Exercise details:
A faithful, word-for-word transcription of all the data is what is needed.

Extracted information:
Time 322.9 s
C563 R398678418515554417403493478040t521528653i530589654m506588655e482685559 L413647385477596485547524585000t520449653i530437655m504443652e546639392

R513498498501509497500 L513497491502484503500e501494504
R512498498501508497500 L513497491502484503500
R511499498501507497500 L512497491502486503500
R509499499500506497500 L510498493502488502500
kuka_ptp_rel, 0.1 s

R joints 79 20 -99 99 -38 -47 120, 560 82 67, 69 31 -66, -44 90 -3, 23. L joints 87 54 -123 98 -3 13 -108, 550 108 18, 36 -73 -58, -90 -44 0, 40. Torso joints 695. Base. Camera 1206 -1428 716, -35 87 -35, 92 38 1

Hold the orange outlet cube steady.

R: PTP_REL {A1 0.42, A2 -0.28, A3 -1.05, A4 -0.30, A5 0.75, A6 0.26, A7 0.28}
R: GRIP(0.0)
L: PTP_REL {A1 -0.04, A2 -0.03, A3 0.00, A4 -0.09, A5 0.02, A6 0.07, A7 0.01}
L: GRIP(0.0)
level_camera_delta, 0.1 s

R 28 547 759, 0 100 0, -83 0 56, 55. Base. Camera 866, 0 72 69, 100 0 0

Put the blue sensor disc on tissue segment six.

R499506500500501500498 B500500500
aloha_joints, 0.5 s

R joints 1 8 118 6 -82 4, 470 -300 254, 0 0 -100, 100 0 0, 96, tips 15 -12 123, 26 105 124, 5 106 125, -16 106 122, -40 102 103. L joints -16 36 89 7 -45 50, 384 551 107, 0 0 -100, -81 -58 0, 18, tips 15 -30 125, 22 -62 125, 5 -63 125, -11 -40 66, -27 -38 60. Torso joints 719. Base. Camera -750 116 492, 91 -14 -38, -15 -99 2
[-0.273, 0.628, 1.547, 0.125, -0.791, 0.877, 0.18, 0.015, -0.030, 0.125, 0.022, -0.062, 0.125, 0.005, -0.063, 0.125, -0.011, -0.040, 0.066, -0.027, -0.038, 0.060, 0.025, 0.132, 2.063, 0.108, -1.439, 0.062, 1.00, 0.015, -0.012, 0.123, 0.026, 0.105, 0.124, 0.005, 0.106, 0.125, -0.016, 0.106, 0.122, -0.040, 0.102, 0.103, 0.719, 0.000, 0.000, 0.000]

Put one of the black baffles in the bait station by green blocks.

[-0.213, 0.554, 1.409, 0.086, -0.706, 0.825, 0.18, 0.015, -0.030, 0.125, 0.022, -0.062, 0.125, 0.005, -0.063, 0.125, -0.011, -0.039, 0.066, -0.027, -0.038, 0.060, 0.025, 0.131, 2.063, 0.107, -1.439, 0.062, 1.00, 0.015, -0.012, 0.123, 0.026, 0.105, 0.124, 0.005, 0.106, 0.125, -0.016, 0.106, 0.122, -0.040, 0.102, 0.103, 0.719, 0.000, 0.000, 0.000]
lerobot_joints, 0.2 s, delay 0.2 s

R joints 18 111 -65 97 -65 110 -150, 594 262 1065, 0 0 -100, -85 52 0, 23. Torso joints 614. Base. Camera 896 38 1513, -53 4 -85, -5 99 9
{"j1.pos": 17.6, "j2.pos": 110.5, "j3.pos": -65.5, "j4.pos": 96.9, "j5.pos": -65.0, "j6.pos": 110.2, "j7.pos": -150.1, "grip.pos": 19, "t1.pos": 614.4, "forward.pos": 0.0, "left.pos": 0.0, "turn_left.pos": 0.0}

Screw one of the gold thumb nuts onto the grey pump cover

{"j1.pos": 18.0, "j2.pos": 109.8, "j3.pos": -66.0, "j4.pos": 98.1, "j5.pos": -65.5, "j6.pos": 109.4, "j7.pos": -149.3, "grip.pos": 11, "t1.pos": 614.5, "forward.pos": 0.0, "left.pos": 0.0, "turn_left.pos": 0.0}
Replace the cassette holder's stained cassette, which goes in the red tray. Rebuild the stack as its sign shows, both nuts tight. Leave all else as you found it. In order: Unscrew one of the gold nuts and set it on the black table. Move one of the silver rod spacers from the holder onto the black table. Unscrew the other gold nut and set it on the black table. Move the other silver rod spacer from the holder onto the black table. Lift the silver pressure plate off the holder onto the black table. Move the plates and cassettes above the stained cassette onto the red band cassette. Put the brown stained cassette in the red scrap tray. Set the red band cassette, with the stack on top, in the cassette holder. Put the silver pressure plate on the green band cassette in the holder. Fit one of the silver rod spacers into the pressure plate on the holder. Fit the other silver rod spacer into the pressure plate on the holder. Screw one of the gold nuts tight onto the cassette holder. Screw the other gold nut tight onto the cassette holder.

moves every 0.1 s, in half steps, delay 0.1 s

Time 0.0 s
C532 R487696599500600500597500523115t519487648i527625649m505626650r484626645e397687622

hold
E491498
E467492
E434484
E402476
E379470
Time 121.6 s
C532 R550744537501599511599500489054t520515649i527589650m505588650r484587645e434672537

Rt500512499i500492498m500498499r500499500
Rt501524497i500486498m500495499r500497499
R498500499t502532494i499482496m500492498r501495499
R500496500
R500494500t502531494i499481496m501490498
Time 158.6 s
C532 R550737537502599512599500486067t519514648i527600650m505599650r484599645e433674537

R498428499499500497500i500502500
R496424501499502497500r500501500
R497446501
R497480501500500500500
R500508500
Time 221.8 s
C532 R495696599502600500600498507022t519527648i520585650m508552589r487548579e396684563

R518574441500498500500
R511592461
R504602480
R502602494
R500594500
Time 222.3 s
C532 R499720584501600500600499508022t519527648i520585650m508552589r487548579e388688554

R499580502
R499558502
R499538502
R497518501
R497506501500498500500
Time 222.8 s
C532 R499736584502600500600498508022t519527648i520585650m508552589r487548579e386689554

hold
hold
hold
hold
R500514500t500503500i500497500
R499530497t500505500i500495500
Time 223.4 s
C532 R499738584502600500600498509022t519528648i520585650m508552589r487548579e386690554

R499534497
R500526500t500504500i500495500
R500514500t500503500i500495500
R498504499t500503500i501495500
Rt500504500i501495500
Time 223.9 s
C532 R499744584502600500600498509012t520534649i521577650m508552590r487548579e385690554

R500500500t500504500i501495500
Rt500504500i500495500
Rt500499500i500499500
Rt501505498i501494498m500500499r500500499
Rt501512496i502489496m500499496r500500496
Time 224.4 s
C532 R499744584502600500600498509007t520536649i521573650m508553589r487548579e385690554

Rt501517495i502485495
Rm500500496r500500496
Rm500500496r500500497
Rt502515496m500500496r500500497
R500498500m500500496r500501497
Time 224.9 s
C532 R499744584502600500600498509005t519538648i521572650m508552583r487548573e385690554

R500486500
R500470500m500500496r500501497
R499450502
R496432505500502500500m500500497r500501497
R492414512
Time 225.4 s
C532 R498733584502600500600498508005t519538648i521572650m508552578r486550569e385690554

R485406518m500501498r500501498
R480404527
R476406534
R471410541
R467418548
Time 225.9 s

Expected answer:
Time 322.9 s
C563 R398678418515554417403493478040t521528653i530589654m506588655e482685559 L413647385477596485547524585000t520449653i530437655m504443652e546639392

R513498498501509497500 L513497491502484503500e501494504
R512498498501508497500 L513497491502484503500
R511499498501507497500 L512497491502486503500
R509499499500506497500 L510498493502488502500
kuka_ptp_rel, 0.1 s

R joints 79 20 -99 99 -38 -47 120, 560 82 67, 69 31 -66, -44 90 -3, 23. L joints 87 54 -123 98 -3 13 -108, 550 108 18, 36 -73 -58, -90 -44 0, 40. Torso joints 695. Base. Camera 1206 -1428 716, -35 87 -35, 92 38 1

Hold the orange outlet cube steady.

R: PTP_REL {A1 0.42, A2 -0.28, A3 -1.05, A4 -0.30, A5 0.75, A6 0.26, A7 0.28}
R: GRIP(0.0)
L: PTP_REL {A1 -0.04, A2 -0.03, A3 0.00, A4 -0.09, A5 0.02, A6 0.07, A7 0.01}
L: GRIP(0.0)
level_camera_delta, 0.1 s

R 28 547 759, 0 100 0, -83 0 56, 55. Base. Camera 866, 0 72 69, 100 0 0

Put the blue sensor disc on tissue segment six.

R499506500500501500498 B500500500
aloha_joints, 0.5 s

R joints 1 8 118 6 -82 4, 470 -300 254, 0 0 -100, 100 0 0, 96, tips 15 -12 123, 26 105 124, 5 106 125, -16 106 122, -40 102 103. L joints -16 36 89 7 -45 50, 384 551 107, 0 0 -100, -81 -58 0, 18, tips 15 -30 125, 22 -62 125, 5 -63 125, -11 -40 66, -27 -38 60. Torso joints 719. Base. Camera -750 116 492, 91 -14 -38, -15 -99 2
[-0.273, 0.628, 1.547, 0.125, -0.791, 0.877, 0.18, 0.015, -0.030, 0.125, 0.022, -0.062, 0.125, 0.005, -0.063, 0.125, -0.011, -0.040, 0.066, -0.027, -0.038, 0.060, 0.025, 0.132, 2.063, 0.108, -1.439, 0.062, 1.00, 0.015, -0.012, 0.123, 0.026, 0.105, 0.124, 0.005, 0.106, 0.125, -0.016, 0.106, 0.122, -0.040, 0.102, 0.103, 0.719, 0.000, 0.000, 0.000]

Put one of the black baffles in the bait station by green blocks.

[-0.213, 0.554, 1.409, 0.086, -0.706, 0.825, 0.18, 0.015, -0.030, 0.125, 0.022, -0.062, 0.125, 0.005, -0.063, 0.125, -0.011, -0.039, 0.066, -0.027, -0.038, 0.060, 0.025, 0.131, 2.063, 0.107, -1.439, 0.062, 1.00, 0.015, -0.012, 0.123, 0.026, 0.105, 0.124, 0.005, 0.106, 0.125, -0.016, 0.106, 0.122, -0.040, 0.102, 0.103, 0.719, 0.000, 0.000, 0.000]
lerobot_joints, 0.2 s, delay 0.2 s

R joints 18 111 -65 97 -65 110 -150, 594 262 1065, 0 0 -100, -85 52 0, 23. Torso joints 614. Base. Camera 896 38 1513, -53 4 -85, -5 99 9
{"j1.pos": 17.6, "j2.pos": 110.5, "j3.pos": -65.5, "j4.pos": 96.9, "j5.pos": -65.0, "j6.pos": 110.2, "j7.pos": -150.1, "grip.pos": 19, "t1.pos": 614.4, "forward.pos": 0.0, "left.pos": 0.0, "turn_left.pos": 0.0}

Screw one of the gold thumb nuts onto the grey pump cover

{"j1.pos": 18.0, "j2.pos": 109.8, "j3.pos": -66.0, "j4.pos": 98.1, "j5.pos": -65.5, "j6.pos": 109.4, "j7.pos": -149.3, "grip.pos": 11, "t1.pos": 614.5, "forward.pos": 0.0, "left.pos": 0.0, "turn_left.pos": 0.0}
Replace the cassette holder's stained cassette, which goes in the red tray. Rebuild the stack as its sign shows, both nuts tight. Leave all else as you found it. In order: Unscrew one of the gold nuts and set it on the black table. Move one of the silver rod spacers from the holder onto the black table. Unscrew the other gold nut and set it on the black table. Move the other silver rod spacer from the holder onto the black table. Lift the silver pressure plate off the holder onto the black table. Move the plates and cassettes above the stained cassette onto the red band cassette. Put the brown stained cassette in the red scrap tray. Set the red band cassette, with the stack on top, in the cassette holder. Put the silver pressure plate on the green band cassette in the holder. Fit one of the silver rod spacers into the pressure plate on the holder. Fit the other silver rod spacer into the pressure plate on the holder. Screw one of the gold nuts tight onto the cassette holder. Screw the other gold nut tight onto the cassette holder.

moves every 0.1 s, in half steps, delay 0.1 s

Time 0.0 s
C532 R487696599500600500597500523115t519487648i527625649m505626650r484626645e397687622

hold
E491498
E467492
E434484
E402476
E379470
Time 121.6 s
C532 R550744537501599511599500489054t520515649i527589650m505588650r484587645e434672537

Rt500512499i500492498m500498499r500499500
Rt501524497i500486498m500495499r500497499
R498500499t502532494i499482496m500492498r501495499
R500496500
R500494500t502531494i499481496m501490498
Time 158.6 s
C532 R550737537502599512599500486067t519514648i527600650m505599650r484599645e433674537

R498428499499500497500i500502500
R496424501499502497500r500501500
R497446501
R497480501500500500500
R500508500
Time 221.8 s
C532 R495696599502600500600498507022t519527648i520585650m508552589r487548579e396684563

R518574441500498500500
R511592461
R504602480
R502602494
R500594500
Time 222.3 s
C532 R499720584501600500600499508022t519527648i520585650m508552589r487548579e388688554

R499580502
R499558502
R499538502
R497518501
R497506501500498500500
Time 222.8 s
C532 R499736584502600500600498508022t519527648i520585650m508552589r487548579e386689554

hold
hold
hold
hold
R500514500t500503500i500497500
R499530497t500505500i500495500
Time 223.4 s
C532 R499738584502600500600498509022t519528648i520585650m508552589r487548579e386690554

R499534497
R500526500t500504500i500495500
R500514500t500503500i500495500
R498504499t500503500i501495500
Rt500504500i501495500
Time 223.9 s
C532 R499744584502600500600498509012t520534649i521577650m508552590r487548579e385690554

R500500500t500504500i501495500
Rt500504500i500495500
Rt500499500i500499500
Rt501505498i501494498m500500499r500500499
Rt501512496i502489496m500499496r500500496
Time 224.4 s
C532 R499744584502600500600498509007t520536649i521573650m508553589r487548579e385690554

Rt501517495i502485495
Rm500500496r500500496
Rm500500496r500500497
Rt502515496m500500496r500500497
R500498500m500500496r500501497
Time 224.9 s
C532 R499744584502600500600498509005t519538648i521572650m508552583r487548573e385690554

R500486500
R500470500m500500496r500501497
R499450502
R496432505500502500500m500500497r500501497
R492414512
Time 225.4 s
C532 R498733584502600500600498508005t519538648i521572650m508552578r486550569e385690554

R485406518m500501498r500501498
R480404527
R476406534
R471410541
R467418548
Time 225.9 s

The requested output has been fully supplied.